Die Organuhr der TCM & Akupunktur

Die Organuhr ( Meridianuhr), nach den 5 Elementen der Traditionellen Chinesischen Medizin (TCM)

Aktivierung duch Akupunktur nach der Organuhr, vorgestellt von Doris Seedorf aus Bremen
Die Organuhr, besagt, dass der menschliche Körper einem täglichen Qizyklus (Energiekreislauf), folgt. Eine Akupunktur, in der entsprechenden Zeit, wo lt. Organuhr, die Maximalzeit ist, wirkt demnach,- wesentlich stärker, als zu einer anderen Uhrzeit. Der Qizyklus, oder Meridianzyklus, basiert also folglich, zu zyklisch wiederkehrenden Tageszeiten in bestimmten Organen und Meridianen.
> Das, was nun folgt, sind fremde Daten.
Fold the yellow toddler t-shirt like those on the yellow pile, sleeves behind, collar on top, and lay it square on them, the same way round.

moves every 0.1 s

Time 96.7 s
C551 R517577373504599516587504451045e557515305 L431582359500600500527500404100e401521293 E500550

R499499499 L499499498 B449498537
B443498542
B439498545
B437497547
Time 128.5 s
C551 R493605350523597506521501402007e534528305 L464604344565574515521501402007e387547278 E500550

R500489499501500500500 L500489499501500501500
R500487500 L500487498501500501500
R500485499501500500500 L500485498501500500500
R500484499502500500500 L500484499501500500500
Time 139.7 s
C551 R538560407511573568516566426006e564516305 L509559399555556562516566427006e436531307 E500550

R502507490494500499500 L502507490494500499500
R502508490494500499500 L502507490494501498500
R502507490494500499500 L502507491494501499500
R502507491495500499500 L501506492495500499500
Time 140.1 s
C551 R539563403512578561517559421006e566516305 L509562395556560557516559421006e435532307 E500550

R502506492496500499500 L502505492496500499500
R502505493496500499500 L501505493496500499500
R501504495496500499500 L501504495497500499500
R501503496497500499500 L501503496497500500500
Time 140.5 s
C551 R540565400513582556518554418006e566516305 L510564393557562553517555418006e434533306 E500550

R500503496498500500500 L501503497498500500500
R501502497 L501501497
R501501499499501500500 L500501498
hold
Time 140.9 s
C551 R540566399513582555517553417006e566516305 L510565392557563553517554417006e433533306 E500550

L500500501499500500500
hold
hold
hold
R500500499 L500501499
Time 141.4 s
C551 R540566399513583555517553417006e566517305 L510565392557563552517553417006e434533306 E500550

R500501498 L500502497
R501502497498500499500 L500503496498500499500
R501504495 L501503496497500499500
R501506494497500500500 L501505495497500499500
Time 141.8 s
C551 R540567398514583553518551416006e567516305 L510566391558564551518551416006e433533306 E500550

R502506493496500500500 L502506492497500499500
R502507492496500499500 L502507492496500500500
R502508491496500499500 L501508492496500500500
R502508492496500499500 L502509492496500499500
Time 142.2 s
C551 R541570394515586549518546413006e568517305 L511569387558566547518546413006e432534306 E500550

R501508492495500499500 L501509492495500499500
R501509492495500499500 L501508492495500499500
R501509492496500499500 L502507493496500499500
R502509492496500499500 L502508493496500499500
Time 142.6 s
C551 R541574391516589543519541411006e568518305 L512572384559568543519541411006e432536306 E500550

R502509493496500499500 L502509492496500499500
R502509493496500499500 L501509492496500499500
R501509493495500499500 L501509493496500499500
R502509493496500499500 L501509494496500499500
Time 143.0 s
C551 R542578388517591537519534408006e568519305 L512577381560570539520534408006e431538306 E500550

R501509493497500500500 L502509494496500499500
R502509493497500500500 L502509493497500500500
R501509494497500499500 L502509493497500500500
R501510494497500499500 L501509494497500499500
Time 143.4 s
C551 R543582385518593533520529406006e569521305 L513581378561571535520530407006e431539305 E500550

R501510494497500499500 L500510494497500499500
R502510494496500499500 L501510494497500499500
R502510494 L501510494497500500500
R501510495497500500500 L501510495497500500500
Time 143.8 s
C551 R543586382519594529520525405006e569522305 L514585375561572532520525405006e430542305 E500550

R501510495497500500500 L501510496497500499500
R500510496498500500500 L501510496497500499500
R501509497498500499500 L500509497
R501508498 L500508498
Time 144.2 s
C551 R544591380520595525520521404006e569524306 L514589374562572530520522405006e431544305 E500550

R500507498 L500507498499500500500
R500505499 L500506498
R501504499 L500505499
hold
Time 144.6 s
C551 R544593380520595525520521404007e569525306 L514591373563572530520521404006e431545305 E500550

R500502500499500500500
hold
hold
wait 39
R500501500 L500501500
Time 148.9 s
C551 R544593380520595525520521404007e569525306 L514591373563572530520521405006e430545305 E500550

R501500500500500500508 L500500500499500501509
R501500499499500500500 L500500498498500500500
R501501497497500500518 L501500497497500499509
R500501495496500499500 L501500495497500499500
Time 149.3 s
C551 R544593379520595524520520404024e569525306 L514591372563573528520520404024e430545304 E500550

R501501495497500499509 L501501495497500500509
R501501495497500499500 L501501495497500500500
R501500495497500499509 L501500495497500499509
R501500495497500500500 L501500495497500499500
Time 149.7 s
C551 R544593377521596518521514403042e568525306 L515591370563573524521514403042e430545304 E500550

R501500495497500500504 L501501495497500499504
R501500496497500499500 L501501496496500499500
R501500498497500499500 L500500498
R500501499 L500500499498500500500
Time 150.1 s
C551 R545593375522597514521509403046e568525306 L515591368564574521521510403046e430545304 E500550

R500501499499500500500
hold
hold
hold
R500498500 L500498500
Analog zu diesen Vorstellungen treten auch bestimmte Beschwerden zu bestimmten Uhrzeiten analog dieses Organuhrprinzips auf. Demnach hat jedes Organ im Tagesverlauf eine 2-stündige Hochphase (Maximalzeit) und genau 12 Stunden später eine Tiefphase (Minimalzeit).

Beschwerden, die gehäuft zu bestimmten Tageszeiten auftreten bzw. zu bestimmten Tageszeiten abgeschwächt sind, haben einen Bezug zu den jeweiligen Organen, bzw. Elementen (Lehre der 5 Elemente-Feuer-Erde-Metall-Wasser-Holz) , laut der Organuhr.Zum Beispiel, sie wachen jede Nacht um die gleiche Uhrzeit auf, haben immer zur gleichen Zeit Ermüdungerscheinungen, oder eine Vitalitätssteigerung…immer zur selben Zeit. So erfahren sie Etwas über ihren Energielevel, wann ist die Energie (Qi) geschwächt, wann haben sie einen hohen Energielevel.

Auf den Meridianen sitzen die Akupunkturpunkte

Meridiane der Akupunktur

Man aktiviert durch Akupunktur dann das Element und das vorherrschende Organ (z.Bsp. Niere) in der Zeit für das Wasserelement und die Nierenzeit. Dann wirkt die Behandlung intensiver.Die den Organen entsprechenden Hoch- und Tiefzeiten werden in einer Art: Uhr ,- (yin und yang Form), dargestellt.